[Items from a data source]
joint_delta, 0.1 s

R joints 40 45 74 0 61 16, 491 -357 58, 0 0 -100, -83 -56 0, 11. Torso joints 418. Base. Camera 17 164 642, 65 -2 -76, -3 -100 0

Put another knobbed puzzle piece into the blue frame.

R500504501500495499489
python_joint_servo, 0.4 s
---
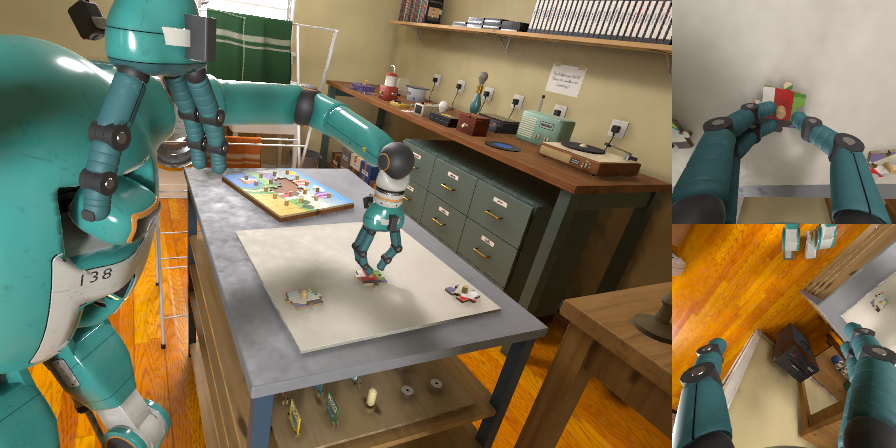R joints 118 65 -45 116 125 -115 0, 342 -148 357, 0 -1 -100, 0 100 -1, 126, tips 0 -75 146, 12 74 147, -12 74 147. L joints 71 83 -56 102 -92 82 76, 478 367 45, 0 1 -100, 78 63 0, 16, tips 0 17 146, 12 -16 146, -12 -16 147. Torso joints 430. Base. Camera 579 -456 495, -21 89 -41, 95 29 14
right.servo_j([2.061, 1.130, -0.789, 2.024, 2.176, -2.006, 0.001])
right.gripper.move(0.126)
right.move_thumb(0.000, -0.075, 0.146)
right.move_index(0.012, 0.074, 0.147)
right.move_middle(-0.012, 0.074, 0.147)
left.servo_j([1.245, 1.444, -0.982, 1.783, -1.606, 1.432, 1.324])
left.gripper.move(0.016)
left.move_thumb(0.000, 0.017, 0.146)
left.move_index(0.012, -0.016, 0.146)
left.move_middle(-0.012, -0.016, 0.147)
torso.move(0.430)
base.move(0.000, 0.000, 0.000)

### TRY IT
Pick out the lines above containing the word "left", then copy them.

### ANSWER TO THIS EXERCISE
left.servo_j([1.245, 1.444, -0.982, 1.783, -1.606, 1.432, 1.324])
left.gripper.move(0.016)
left.move_thumb(0.000, 0.017, 0.146)
left.move_index(0.012, -0.016, 0.146)
left.move_middle(-0.012, -0.016, 0.147)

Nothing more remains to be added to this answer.